Different transcriptome profiles between human retinoblastoma Y79 cells and an etoposide-resistant subline reveal a chemoresistance mechanism

Retinoblastoma (RB) is the most frequent pediatric retinal tumor. In the present study, to elucidate chemoresistance mechanisms and identify potential biomarkers in RB, we utilized RNA sequencing (RNAseq) technological platforms to reveal transcriptome profiles and identify any differentially expressed genes (DEGs) between an etoposide drug-resistant subline (Y79/EDR) and parental Y79 cells.

Our initial findings provided a genomic view of the transcription profiles of etoposide-induced acquired resistance in RB. Follow-up studies indicated that ARHGAP9 might be a chemoresistance biomarker in RB, providing insight into potential therapeutic targets for overcoming acquired chemoresistance in RB. These findings can aid in understanding and overcoming chemoresistance during treatment of RB in the clinic.
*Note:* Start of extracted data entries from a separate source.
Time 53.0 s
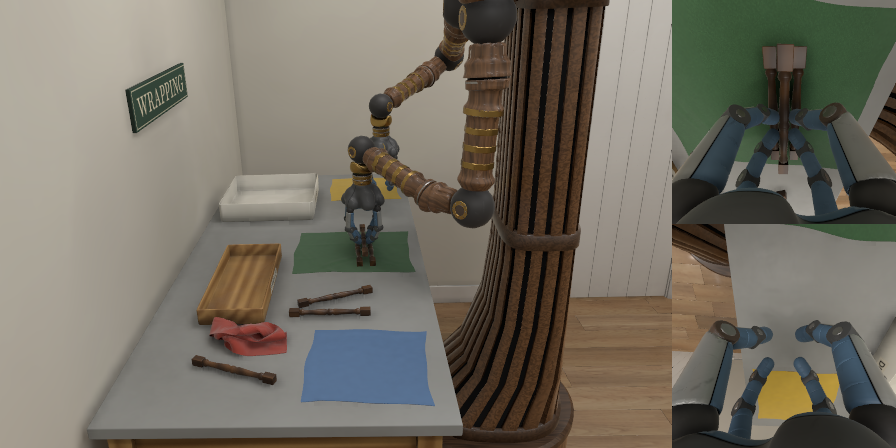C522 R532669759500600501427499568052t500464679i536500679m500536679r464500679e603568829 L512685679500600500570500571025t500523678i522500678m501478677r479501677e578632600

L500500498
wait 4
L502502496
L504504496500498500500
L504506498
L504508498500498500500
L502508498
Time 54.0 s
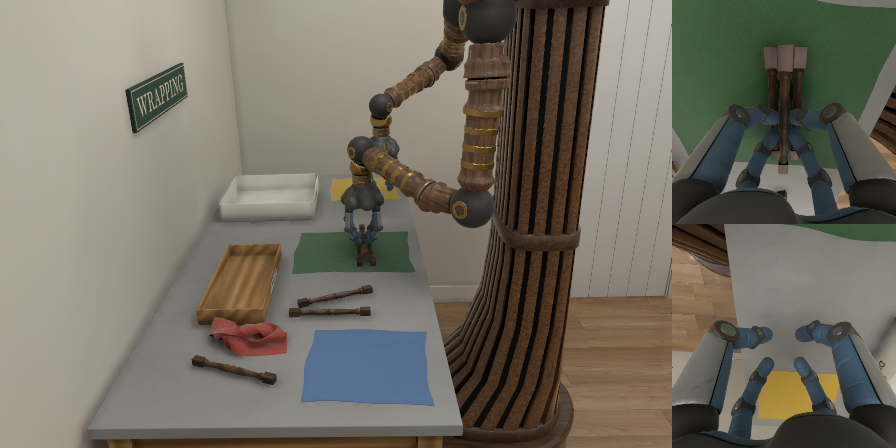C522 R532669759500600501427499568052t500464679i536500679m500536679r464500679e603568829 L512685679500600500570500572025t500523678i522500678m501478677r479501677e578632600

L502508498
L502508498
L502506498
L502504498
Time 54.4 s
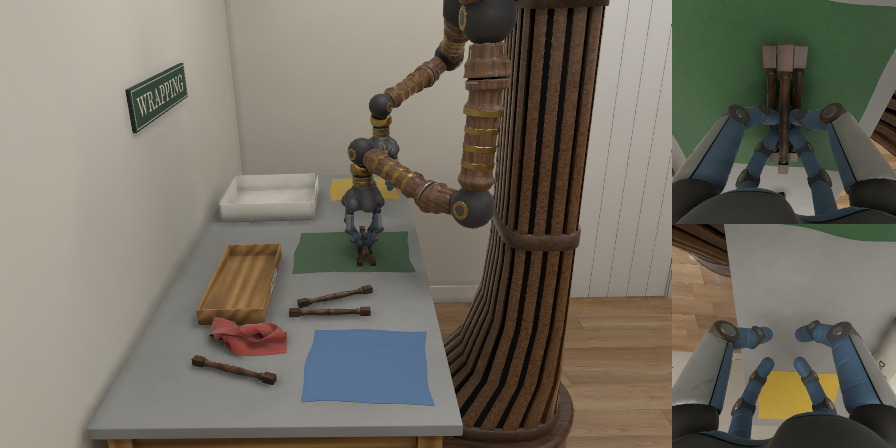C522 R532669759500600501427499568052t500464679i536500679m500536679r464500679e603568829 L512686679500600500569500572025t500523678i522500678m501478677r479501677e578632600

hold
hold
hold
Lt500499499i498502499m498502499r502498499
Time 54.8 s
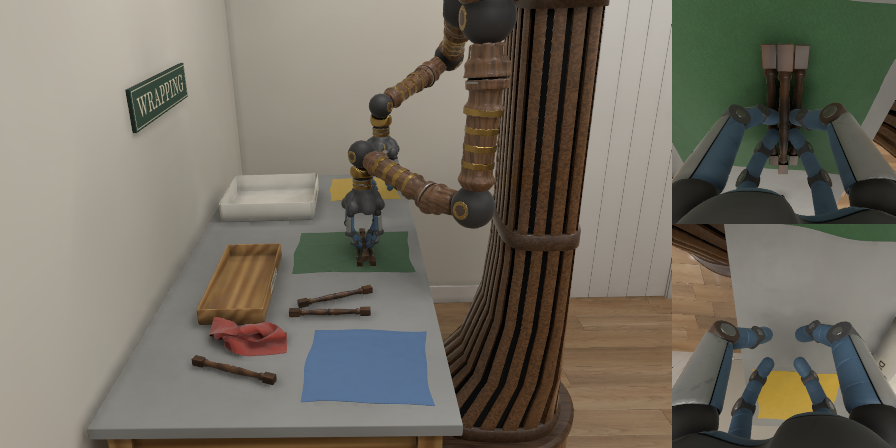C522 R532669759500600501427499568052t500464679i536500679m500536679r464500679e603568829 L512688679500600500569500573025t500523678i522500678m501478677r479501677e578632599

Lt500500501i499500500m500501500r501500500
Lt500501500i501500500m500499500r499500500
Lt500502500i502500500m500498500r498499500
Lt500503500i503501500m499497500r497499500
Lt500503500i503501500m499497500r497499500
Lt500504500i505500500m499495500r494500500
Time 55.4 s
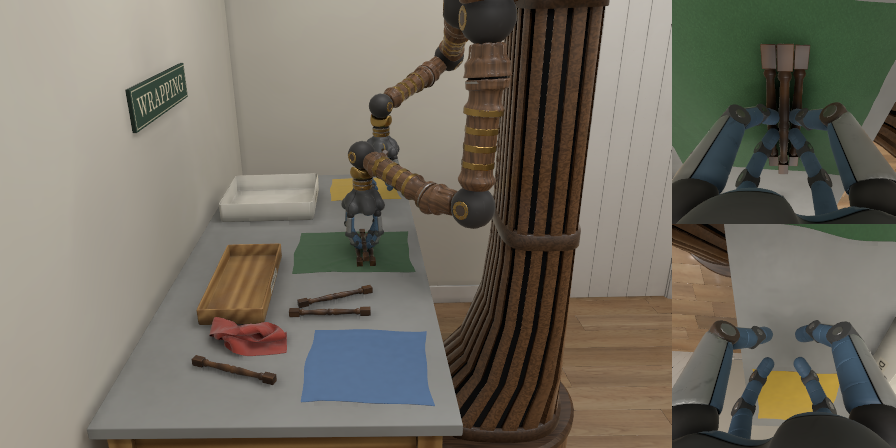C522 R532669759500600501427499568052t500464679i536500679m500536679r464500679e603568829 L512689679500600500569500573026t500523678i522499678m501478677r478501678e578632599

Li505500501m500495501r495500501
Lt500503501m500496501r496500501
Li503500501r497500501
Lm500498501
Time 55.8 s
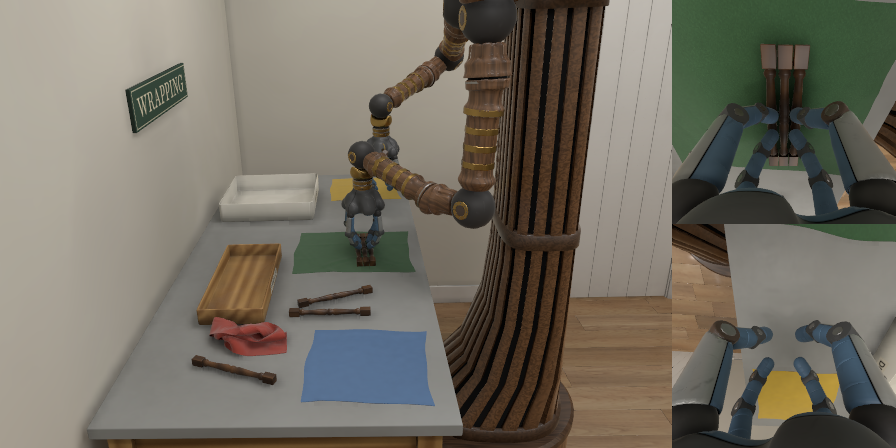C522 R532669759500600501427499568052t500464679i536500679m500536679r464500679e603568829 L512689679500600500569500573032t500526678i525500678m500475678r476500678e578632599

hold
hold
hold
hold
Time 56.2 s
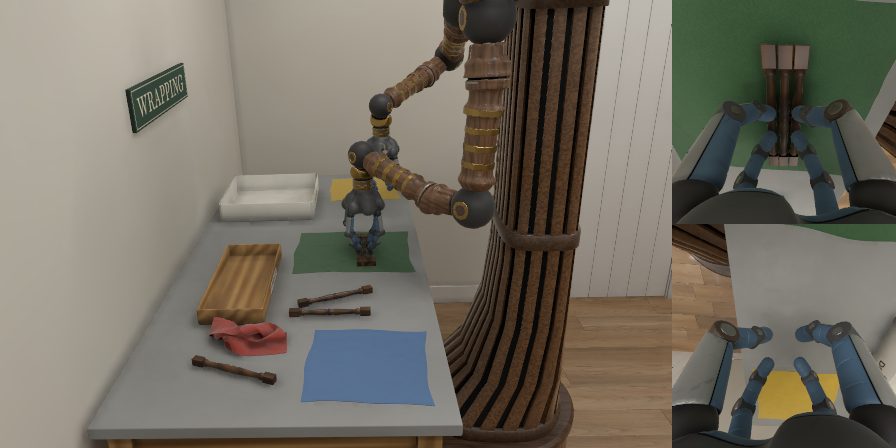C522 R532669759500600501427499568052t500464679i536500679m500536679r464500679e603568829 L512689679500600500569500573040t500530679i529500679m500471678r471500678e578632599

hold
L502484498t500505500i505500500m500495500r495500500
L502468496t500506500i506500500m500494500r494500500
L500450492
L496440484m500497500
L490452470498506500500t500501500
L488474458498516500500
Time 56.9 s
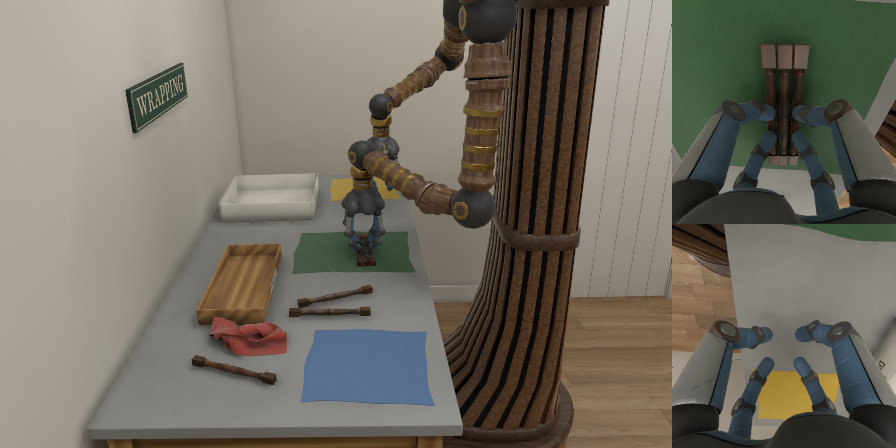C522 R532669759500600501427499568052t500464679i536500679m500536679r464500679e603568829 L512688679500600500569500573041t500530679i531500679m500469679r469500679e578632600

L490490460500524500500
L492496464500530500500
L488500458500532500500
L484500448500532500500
To test whether Y79/EDR cells showed resistance to antineoplastic agents for RB, we treated the cells with etoposide, carboplatin and vincristine and analyzed them with a Cell Counting Kit-8 (CCK-8). Y79/EDR and parental Y79 cells were used for RNAseq and bioinformatics analysis to enable a genome-wide review of DEGs between the two lines using the DESeq R package (1.10.1). Then, DEG enrichment in Kyoto Encyclopedia of Genes and Genomes (KEGG) pathways was analyzed with KOBAS software. Next, real-time quantitative reverse transcription polymerase chain reaction (real time QRT-PCR) and cytotoxicity assays were performed to experimentally and functionally validate the identified candidate biomarkers.

Y79/EDR cells showed resistance to etoposide, carboplatin and vincristine at different concentrations. In total, 524 transcripts were differentially expressed in Y79/EDR cells based on analysis of fragments per kilobase of transcript per million fragments mapped (FPKM); among these, 57 genes were downregulated and 467 genes were upregulated in Y79/EDR cells compared to parental Y79 cells. We selected candidate DEGs, including ARHGAP9, HIST1H4H, RELN, DDIT4, HK2, STC1 and PFKFB4, for mRNA expression validation with real time QRT-PCR assays and found that the expression levels determined by real time QRT-PCR were consistent with the RNAseq data. Further studies involving downregulation of ARHGAP9 with a specific siRNA showed that ARHGAP9 altered the cellular sensitivity of Y79 cells to etoposide and carboplatin.